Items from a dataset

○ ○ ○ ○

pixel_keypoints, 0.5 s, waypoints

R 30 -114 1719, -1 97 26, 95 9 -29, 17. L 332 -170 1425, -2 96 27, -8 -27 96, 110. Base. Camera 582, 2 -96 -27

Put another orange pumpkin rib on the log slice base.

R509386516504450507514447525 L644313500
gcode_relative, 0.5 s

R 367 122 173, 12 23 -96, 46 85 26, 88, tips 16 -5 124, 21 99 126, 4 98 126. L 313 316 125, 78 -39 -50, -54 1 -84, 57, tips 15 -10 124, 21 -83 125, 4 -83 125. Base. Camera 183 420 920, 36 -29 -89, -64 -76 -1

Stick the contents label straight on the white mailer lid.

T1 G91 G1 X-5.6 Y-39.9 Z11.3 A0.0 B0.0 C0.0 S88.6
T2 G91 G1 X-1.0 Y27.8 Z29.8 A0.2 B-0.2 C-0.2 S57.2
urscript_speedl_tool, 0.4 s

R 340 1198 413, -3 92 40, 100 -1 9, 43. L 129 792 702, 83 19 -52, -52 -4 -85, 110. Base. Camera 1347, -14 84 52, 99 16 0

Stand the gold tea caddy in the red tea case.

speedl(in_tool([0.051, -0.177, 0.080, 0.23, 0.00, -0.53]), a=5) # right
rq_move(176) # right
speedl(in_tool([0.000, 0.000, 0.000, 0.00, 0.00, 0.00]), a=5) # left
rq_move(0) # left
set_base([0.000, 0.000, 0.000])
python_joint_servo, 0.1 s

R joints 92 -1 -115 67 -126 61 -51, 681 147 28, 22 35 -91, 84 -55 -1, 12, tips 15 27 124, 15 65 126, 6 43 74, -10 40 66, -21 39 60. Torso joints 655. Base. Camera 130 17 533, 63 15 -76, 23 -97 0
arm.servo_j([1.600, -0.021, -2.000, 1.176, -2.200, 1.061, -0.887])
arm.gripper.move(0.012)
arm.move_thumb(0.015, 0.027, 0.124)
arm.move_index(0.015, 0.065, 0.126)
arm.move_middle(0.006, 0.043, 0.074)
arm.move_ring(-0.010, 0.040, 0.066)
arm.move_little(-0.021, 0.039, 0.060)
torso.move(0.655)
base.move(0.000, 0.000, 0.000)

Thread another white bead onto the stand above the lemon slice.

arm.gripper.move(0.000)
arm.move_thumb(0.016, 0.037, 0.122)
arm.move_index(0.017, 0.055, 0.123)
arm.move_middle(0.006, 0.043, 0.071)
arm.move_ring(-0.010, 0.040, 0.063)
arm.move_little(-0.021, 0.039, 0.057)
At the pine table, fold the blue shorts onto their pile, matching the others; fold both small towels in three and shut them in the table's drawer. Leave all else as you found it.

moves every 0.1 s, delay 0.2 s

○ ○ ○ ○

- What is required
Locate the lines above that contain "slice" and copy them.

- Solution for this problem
Put another orange pumpkin rib on the log slice base.
Thread another white bead onto the stand above the lemon slice.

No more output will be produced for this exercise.